Entertainment doesn’t exist in a bubble.

An audience’s enjoyment (or lack thereof), or their artistic takeaways are affected by so many other factors . . . including their mood, the weather, the shows they’ve just seen . . . and, of course, what’s happening in the world.

This can play in a show’s favor (The revival of Chicago comes to mind, as it opened in a post OJ trial atmosphere), but it can also hurt.

A couple of unfortunate events happened recently that had a direct impact on some current shows.  Unlike film, which can’t make any changes to their material once it’s in the can, the question came up for the Producers and Authors of those shows of whether or not to make adjustments to their scripts to be more sensitive to the audience given recent events.

The first show in question was Billy Elliot in London the night after Margaret Thatcher died (Billy features a very critical song about Thatcher’s reign as Prime Minister, and some very unflattering large puppets).    Billy made the courageous and very 2013 choice of asking the audience if they approved of the number being performed.  The audience voted yes, and as I often say, if you give people a choice, they can’t complain.

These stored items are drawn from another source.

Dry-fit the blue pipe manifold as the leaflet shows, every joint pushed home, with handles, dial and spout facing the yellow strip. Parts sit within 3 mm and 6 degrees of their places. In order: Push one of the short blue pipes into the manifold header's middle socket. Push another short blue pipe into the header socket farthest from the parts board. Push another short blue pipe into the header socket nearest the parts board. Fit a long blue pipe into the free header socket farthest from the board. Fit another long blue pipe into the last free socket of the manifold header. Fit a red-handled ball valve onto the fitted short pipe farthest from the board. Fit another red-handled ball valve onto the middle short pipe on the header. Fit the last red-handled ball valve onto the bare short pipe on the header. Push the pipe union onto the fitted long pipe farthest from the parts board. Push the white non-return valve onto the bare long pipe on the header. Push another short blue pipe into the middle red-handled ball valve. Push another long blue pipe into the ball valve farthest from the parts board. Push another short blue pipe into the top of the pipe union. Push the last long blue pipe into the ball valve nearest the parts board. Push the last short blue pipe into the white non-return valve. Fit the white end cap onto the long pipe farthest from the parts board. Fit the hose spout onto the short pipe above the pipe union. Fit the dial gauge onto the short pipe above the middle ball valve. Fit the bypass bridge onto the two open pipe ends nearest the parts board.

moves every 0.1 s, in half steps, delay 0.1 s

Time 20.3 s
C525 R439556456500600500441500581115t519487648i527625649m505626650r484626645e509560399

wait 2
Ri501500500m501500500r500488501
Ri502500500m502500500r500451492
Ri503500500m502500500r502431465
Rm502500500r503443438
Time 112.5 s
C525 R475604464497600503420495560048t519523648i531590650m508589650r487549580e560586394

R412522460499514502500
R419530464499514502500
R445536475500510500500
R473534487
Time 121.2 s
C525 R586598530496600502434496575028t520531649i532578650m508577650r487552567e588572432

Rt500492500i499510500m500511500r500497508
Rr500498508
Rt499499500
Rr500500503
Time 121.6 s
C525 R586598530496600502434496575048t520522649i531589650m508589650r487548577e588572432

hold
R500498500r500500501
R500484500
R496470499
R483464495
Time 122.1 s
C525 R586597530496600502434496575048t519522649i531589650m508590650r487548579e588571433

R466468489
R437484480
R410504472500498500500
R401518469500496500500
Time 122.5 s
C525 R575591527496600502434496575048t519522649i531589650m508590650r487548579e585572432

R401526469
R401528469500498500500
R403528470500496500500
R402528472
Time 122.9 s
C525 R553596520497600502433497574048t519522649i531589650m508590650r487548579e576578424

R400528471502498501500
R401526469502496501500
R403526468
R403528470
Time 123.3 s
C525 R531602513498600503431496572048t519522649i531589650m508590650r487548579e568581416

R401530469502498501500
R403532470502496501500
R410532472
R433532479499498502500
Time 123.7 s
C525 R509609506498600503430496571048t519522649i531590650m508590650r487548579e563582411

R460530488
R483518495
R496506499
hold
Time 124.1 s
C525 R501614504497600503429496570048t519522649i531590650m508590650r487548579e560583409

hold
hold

The second was The Assembled Parties which just opened on Broadway to a set of great reviews.  Parties unfortunately featured a section about building a bomb, and also an “unflattering reference to the city of Boston.”  In light of what happened last week, Author Richard Greenberg made some quick edits to his play to make sure he wasn’t being unintentionally insensitive.

Not as recently, Avenue Q was faced with the difficult decision of what to do with the character of Gary Coleman after his untimely passing.  If you’ve seen the show, then you know that in Q, the character/real person is poked at a bit for fun.  (The Authors chose not to make a change to that character . . . and interestingly enough for several performances after, the character got “entrance” applause!”)

Should playwrights make these changes?  Or should they let them be?  If audiences connect them to current events, could that add even more weight to what the Author is trying to say?  Less?  Should we consider shows locked, like a film, and never change them no matter what?

Here’s what I think . . . if a line, a paragraph, a song, etc. is going to take an audience out of the world that you’re working so hard at trying to create, and you risk not being able to get them back, then yes, an alteration (even if only temporary) is not only justified, it’s a must.  Sure, it may involve a concession on part of the creators of the show, but better to loosen up a bit, then to lose your audience altogether.

What do you think?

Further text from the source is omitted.